Outre les 30 % d’habitats sociaux à bas coûts pour les Librevillois venus des « quartiers sous-intégrés » de la capitale, une grande partie des projets est consacrée à l’habitat social intermédiaire, susceptible d’intéresser les fonctionnaires. Mais des programmes haut de gamme sont aussi en construction. Notamment un lotissement de maisons et d’appartements « en dur », plus chers et plus confortables, situé à quelques centaines de mètres des parcelles réservées aux logements sociaux, sous la houlette de la Société nationale immobilière (SNI). Restera à trouver des mécanismes de financement pour permettre aux plus modestes d’accéder à la propriété, le prix d’achat moyen d’un logement social oscillant tout de même entre 20 millions et 30 millions de F CFA (entre 30 500 et 46 000 euros).
Fast-foods, espaces de loisirs, hôtels : la vie quotidienne s’anime. © David Ignaszewski pour J.A.
Angondjé se « boboïse »
Conçue et construite dans le respect des principes édictés par le SmartCode, un modèle international de développement urbain qui place l’aménagement durable au centre des priorités, la ville nouvelle devra aussi constituer un exemple de mixité fonctionnelle, à l’opposé d’une cité-dortoir. Les zones d’habitat devront donc comprendre des commerces, des écoles maternelles, des espaces verts et des bureaux, tout en étant desservies par un bon réseau de routes et de chemins… « Il faut que les gens puissent vivre et travailler à Angondjé sans se rendre dans le centre-ville tous les jours », explique Virginie Akele Mozogo, la directrice de communication de l’ANGT.

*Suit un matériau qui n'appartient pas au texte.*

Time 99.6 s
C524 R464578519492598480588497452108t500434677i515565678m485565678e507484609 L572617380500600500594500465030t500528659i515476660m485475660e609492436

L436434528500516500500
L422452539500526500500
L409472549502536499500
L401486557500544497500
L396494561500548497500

En attendant, face au manque d’espace constructible dans la capitale, la bourgeoisie a reporté ses appétits immobiliers sur les quartiers périphériques. En quatre ans, bon nombre des parcelles de brousse d' »Angondjé la nouvelle » se sont transformées en paisibles îlots résidentiels. « Depuis que les routes ont été goudronnées, tout le monde veut s’installer ici », assure Blaise, locataire depuis trois mois. Même s’il n’a pas d’eau potable – le réseau de distribution et les raccordements ne sont pas encore réalisés dans son quartier -, le jeune entrepreneur ne semble pas découragé. Il s’est résigné à suivre l’exemple de ses voisins : « Je me suis acheté une cuve avec suppresseur et le génie militaire me ravitaille en eau chaque semaine pour 20 000 F CFA », explique-t-il. Quand on a les moyens…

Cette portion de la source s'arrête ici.